Message to Mr Mallard and Ms Smeele: You don't make secret deals with Microsoft. It's not good for Microsoft and it's not good for the Government.

Microsoft has just declared a profit for the March quarter of US$1.32 billion ($2.1 billion) or 12USc a share on revenue of US$9.18 billion, which was up 17.1 per cent on the same quarter last year.

Profit would have been 34USc a share except for the US$1.6 billion it paid Sun Microsystems to settle long-standing intellectual property disputes and the US$613 million fine it paid the European Commission for abusing its virtual monopoly in desktop operating systems.

Microsoft is still engaged in seven anti-monopoly cases after this month settling one with the state of Minnesota, taken on behalf of customers overcharged for software.

A sniff of software dumping in far off New Zealand could lead to subpoenas for people to explain their actions to any one of these trials.

It's not far-fetched - some Microsoft NZ executives were unable to travel to the United States during the Microsoft-Netscape trial because of incorrect rumours that Microsoft here gave away Internet Explorer free in corporate Windows deals to keep out Netscape.

Microsoft is more than able to explain its pricing, high or low. If it can't, it is the Government which should be asking the hard questions.

Cheap software deals for schools suit Microsoft's public relations objectives, while also preparing another generation of consumers to consider Microsoft the only option.

Even the settlements various US states have made in class action lawsuits rest on the assumption charity to schools is virtuous. Typically, overcharged consumers are told they can get discounts on future software or hardware purchases.

The vast majority of customers don't fill out vouchers, and Microsoft splits the unclaimed amount with schools, which receive copies of the company's software.

Such deals are cheaper for Microsoft than cash settlements.

As for not wanting to tell the IT world the story, this is the biggest software deal to be done in this country, covering 100,000 seats and products, including Microsoft Office 2003, Office for Mac, Works, all Windows operating system upgrades, BackOffice client access licences, FrontPage 2003, Publisher 2003, Visual Studio .Net Professional, the Encarta Reference Library and Microsoft Class Server student licences. It runs for three years.

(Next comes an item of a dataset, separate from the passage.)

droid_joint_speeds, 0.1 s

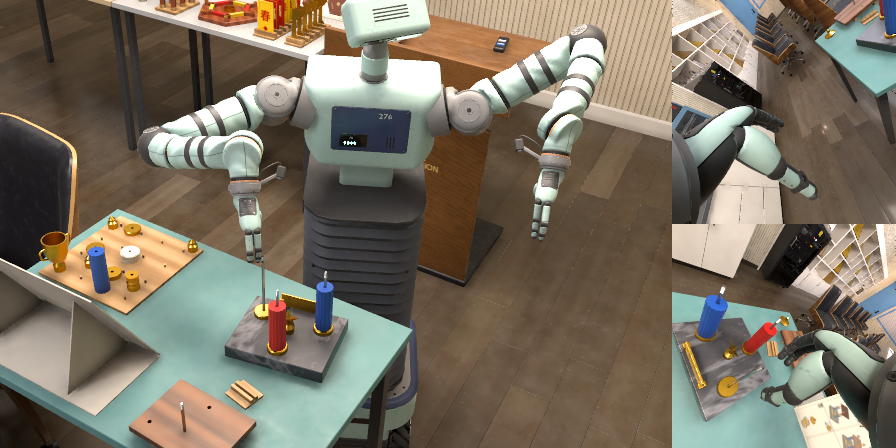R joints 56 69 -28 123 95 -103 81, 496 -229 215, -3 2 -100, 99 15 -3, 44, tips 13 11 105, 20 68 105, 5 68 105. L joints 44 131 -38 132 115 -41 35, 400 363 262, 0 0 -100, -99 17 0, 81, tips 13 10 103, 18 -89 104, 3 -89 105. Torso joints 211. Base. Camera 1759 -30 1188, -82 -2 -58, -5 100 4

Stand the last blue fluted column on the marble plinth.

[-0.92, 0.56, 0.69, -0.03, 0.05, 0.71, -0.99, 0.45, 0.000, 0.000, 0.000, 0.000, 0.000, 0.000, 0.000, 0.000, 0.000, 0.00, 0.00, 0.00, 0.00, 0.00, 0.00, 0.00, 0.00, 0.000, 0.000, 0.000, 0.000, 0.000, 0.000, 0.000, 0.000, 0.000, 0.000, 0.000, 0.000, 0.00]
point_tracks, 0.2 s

The IT industry is intensely interested in the way the Government buys IT, and is in fact highly vocal and critical about it.

Mallard, in his role as State Services Minister, drove the GoProcure debacle, which tried to impose a shared procurement model on the entire state sector. How he handles procurement in his largest portfolio is of concern.

The ministry justifies its bulk purchase on the basis that even before the first deal two years ago more than 93 per cent of schools were already using Microsoft software.

The server-side picture is not so clear cut, with some schools running other systems like Novell, Apple and Linux, so schools won't get Microsoft server software for free.

However, an extremely competitive price has been struck - schools will pay just $99 a year for Windows Server 2003, compared with the $3000 or so a business would pay.

Independent schools won't get the core software free, but they can buy it at the same unit prices negotiated by the ministry.

Datacom will distribute the software and licences, replacing MultiServe in that role, and will continue to run the ministry's information and communication technology helpdesk.

There is no requirement for the schools to use the bulk-purchased software, with the exception of the eTrust anti-virus software supplied by Computer Associates.

But to preserve the competitive environment, the ministry should also be negotiating bulk purchase agreements with vendors like Adobe and Macromedia, whose software is also used in schools and competes with Microsoft's offerings.

That would seem to be the logical outcome of this shared procurement strategy.

As former White House legal counsel John Dean says, secrecy smells of bad government.